Twitter is considering offering a product where users would pay to have their accounts promoted on the website, All Things Digital reported recently. How it would work and whether the users would pay per added follower or a base rate is unclear. Twitter, Peter Kafka wrote, wouldn't comment. If true, the offering would make evaluating the weight and merit of a Twitter follower - not to mention the benefits of a larger Twitter-based campaign - that much more difficult. As it happens it is already difficult enough. Here is why:
Even without a Twitter-sanctioned product to buy followers, some companies have found it easy to skirt Twitter's current rules that forbid such practices, writes Wired Magazine. "Affiliate marketer Jonathan Volk posted charts showing how his purchase of 1,000 Twitter followers from Followers for Sale using its recommended setting that adds followers "very slowly" so as to escape detection, resulted in real followers being added to his account on a steady basis."
The followers are real people, Wired concluded, paid a small fee to follow the company.

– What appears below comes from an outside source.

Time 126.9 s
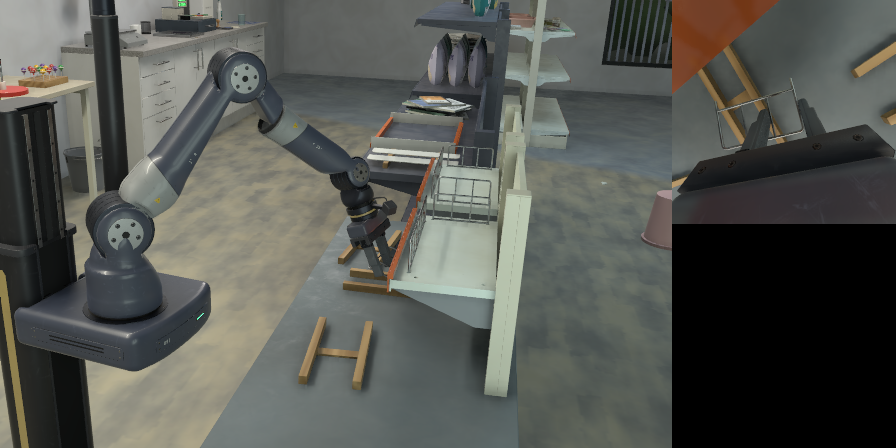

You can pay people, even celebrities, to promote your product. Sponsored Tweets notoriously paid the celebrity Kim Kardashian $10,000 per tweet for mentioning certain products to her millions of listed followers, Wired notes, which reports that Sponsored Tweets and its sister site, Pay-Per-Post, have about $10 million in funding, over a million sponsored messages, 400,000 participating bloggers and tweeters, and over 40,000 advertisers. This sub category of word-of-mouth marketing, called sponsored conversations is expected to reach $56.8 million this year, according to PQ Media.

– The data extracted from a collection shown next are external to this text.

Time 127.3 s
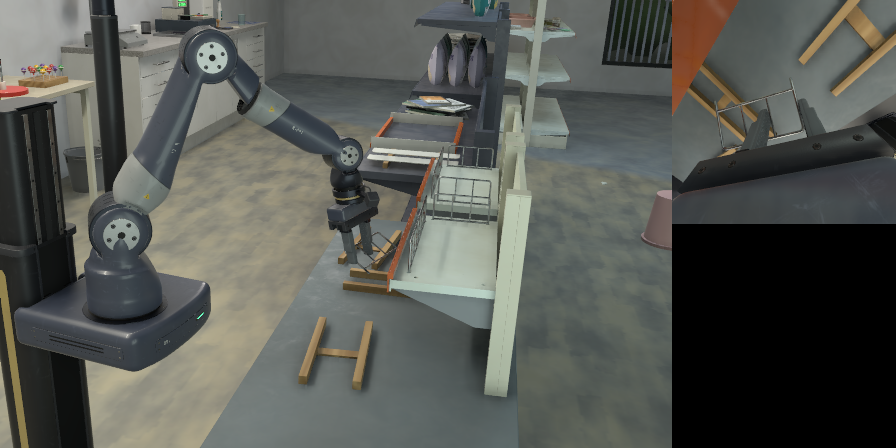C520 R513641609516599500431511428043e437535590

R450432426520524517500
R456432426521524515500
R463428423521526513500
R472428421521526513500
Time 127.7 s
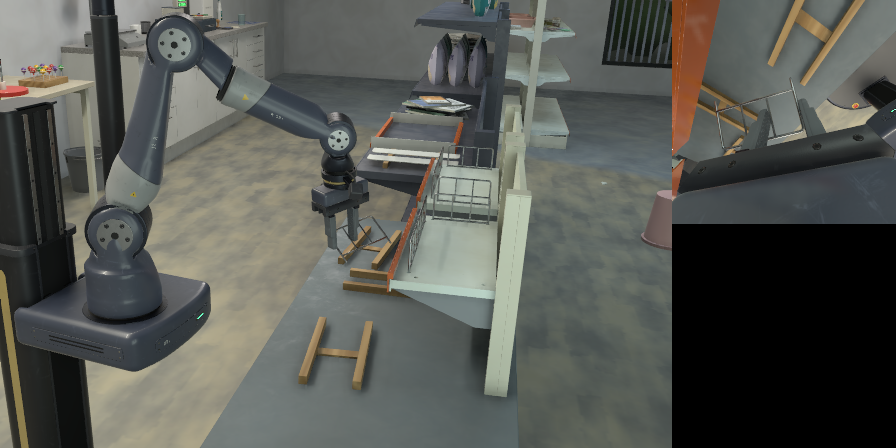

Such campaigns grew 13.9% to $46 million in 2009, despite double-digit declines in traditional advertising spending.
Another example is Virgin America, which recently teamed up with Klout, a start up that "identifies influencers across the social web" to find the most likely Twitter users to give away free tickets from San Francisco or Los Angeles for its latest ad campaign on the site. Which brings us to another point…

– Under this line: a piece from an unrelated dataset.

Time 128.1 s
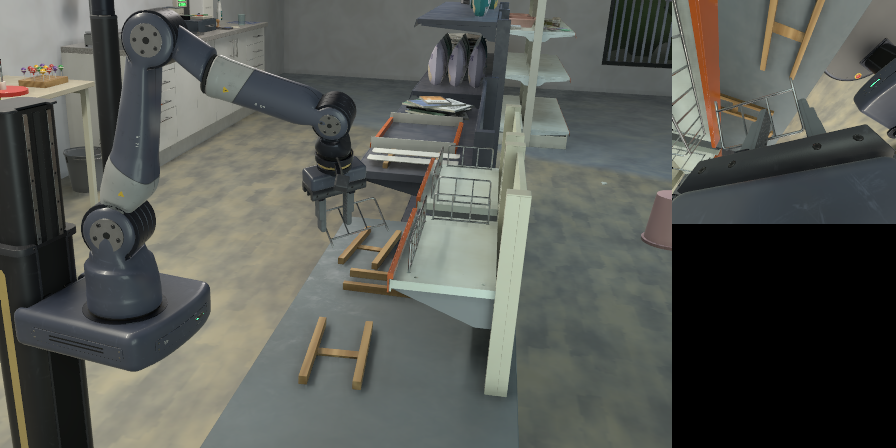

Followers and fans clearly have different value depending on their influence. There have been several interesting studies on the value of individual fans and followers; Klout's business model is just one variation of this general them. Klout determines a user's influence by measuring some two dozen variables, including the number of times their comments are retweeted, the size of their Twitter audience, and the influence of those followers. (via CNN). It then gives that data a number on a 0-to-100 scale. Users also get a Klout classification describing their style, such as celebrity. Recipients are not obliged to Tweet about the offer or products (other companies such as Starbucks and Cover Girl use Klout as well). It is akin, Klout and its customers say, to receiving a free sample at the grocery store.
Other studies have been conducted by Sysomos. The firm recently looked at the authority rankings of five celebrities, five social media heavyweights and five media organizations - and focused on the kind of Twitter users who follow these people. It determined while celebrities have a large number of followers, most of them are low authority users. Traditional media sources that deliver a variety of content such as Time.com and The New York Times appear to attract more people who are only using Twitter for information. Sources that specialize in social media - ReadWriteWeb and Mashable, for example, attract users that are more active on Twitter.
Numbers don't count either. Meeyoung Cha from the Max Planck Institute for Software Systems in Germany recently looked at data from 52 million Twitter accounts - and determined that the number of followers a Tweeter has is largely meaningless, according to the Harvard Business Review, "Popular users who have a high indegree [number of followers] are not necessarily influential in terms of spawning retweets or mentions," she said.